Sharon McNary reports on a proposed development in the Chinatown neighborhood of Los Angeles that predates, and could thus avoid, the guidelines put forward by one of the most progressive plans in the city—the Cornfield Arroyo Specific Plan.
Sharon McNary reports on the project proposal for "College Station" mixed-use development slated for five acres of vacant land just east of the Chinatown station of the Gold Line light rail line connecting Union Station with Pasadena. College Station, would include two towers with up to 685 apartments, ground-level retail and restaurants, rooftop pools, and a pedestrian plaza. "They would become the tallest buildings in Chinatown," according to McNary.
The project's controversy, however, comes from its out of scale reference to the 2013 Cornfield Arroyo Specific Plan, which is often referred to by planners as an example of a new era in planning, mostly due to its lack of parking requirements.
"If built according to the Cornfields plan, the College Station parcel would be mostly commercial, retail and light industrial, with at most 200 homes. About 20 of the homes would need to be affordable to residents of the area..." Of the 685 units proposed by the developer, 100 would be for senior housing.
So why the discrepancy between plan and project? According to the McNary, the developer "will not be held to the Cornfields plan standards…because the company filed its application and a zone change request for the College Station project in 2012, a year before the Cornfields plan was approved."

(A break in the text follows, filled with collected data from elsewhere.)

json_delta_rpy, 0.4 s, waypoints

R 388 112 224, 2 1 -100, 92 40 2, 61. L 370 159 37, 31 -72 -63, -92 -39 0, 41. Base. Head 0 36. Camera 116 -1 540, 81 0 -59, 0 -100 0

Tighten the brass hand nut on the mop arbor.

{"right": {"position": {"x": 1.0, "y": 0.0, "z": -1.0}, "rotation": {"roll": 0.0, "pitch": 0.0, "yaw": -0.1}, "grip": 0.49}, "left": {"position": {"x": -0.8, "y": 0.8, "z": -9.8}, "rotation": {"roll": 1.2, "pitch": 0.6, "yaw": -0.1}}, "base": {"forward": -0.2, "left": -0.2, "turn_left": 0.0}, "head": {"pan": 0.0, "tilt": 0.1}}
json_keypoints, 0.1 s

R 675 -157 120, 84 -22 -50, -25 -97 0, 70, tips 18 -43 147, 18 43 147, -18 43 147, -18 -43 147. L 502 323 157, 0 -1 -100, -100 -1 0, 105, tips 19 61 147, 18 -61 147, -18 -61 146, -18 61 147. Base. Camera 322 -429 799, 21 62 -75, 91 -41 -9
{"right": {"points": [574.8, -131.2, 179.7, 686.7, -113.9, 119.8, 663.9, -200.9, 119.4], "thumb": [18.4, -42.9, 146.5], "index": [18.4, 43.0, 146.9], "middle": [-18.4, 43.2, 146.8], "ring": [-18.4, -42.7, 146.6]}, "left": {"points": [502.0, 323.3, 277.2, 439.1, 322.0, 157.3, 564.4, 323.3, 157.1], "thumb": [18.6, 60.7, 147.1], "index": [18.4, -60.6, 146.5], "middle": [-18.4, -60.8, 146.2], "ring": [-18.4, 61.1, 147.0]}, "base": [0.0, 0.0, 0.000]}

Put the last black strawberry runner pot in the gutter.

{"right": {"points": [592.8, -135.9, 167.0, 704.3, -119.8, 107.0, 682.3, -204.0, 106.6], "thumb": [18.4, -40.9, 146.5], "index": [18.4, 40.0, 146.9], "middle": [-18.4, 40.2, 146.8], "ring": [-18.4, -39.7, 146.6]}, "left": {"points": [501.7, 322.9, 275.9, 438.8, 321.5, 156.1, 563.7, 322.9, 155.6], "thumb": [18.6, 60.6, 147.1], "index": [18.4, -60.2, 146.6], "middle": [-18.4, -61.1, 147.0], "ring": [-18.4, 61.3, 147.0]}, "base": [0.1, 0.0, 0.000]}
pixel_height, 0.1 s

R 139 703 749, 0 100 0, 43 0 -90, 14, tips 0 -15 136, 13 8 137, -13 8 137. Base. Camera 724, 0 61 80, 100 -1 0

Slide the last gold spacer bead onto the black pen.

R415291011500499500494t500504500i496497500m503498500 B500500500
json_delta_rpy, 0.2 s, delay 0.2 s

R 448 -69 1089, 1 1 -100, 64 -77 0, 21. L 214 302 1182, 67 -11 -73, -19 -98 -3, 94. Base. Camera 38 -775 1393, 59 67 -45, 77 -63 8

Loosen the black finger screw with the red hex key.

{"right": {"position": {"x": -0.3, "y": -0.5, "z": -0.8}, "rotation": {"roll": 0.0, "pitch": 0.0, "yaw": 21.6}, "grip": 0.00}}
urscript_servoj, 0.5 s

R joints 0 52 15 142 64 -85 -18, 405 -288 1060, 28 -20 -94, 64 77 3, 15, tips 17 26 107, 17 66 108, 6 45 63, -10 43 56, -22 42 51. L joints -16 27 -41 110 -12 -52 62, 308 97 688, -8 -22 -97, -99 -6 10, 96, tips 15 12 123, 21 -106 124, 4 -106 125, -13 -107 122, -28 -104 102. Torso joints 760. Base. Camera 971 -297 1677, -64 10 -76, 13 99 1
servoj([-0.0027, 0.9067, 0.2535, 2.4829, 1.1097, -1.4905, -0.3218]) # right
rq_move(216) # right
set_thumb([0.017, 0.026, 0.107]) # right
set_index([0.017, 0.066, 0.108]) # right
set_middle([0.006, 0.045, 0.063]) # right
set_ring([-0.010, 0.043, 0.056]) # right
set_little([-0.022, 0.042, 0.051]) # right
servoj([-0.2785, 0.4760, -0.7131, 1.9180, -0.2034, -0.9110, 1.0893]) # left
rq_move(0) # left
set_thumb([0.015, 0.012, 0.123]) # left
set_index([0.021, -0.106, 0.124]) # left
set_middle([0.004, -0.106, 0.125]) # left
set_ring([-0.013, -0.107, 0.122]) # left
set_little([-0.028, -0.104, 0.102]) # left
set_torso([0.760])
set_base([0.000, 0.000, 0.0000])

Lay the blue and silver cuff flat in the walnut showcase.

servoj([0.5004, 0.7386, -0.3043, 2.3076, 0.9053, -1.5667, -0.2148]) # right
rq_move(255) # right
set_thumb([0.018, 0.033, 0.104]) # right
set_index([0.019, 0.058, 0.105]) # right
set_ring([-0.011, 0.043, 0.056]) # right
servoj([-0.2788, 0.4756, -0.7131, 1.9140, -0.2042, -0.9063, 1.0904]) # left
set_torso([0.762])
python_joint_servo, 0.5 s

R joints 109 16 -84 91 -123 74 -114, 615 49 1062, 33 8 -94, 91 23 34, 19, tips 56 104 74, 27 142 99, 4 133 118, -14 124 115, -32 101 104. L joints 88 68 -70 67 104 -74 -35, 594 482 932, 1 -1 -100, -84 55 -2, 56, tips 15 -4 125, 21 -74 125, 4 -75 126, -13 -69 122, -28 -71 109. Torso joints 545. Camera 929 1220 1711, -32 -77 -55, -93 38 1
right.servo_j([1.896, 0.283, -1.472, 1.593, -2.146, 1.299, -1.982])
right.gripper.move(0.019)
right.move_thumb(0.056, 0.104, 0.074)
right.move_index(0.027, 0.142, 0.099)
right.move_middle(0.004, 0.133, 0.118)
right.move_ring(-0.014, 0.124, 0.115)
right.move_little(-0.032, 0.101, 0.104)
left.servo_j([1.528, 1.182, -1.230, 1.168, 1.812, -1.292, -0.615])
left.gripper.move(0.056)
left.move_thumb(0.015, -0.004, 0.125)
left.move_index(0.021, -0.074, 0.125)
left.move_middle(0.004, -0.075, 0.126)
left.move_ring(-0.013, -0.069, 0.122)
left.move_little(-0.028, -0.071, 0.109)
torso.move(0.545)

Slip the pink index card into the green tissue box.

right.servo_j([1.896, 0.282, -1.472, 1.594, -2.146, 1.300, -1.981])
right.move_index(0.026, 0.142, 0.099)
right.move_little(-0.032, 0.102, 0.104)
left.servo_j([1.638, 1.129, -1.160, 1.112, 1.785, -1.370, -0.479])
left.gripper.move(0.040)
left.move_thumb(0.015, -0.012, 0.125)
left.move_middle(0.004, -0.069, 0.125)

As described by McNary, the controversy comes back to that problem of how developments can often catch neighborhoods by surprise, even when a plan guiding the vision of the neighborhood is already in place. "When it was adopted in 2013, a Los Angeles Times editorial called it a 'smart development' plan that should become a model for the city, one that would give residents of the area around Chinatown's Cornfields park a sense of certainty about future building plans."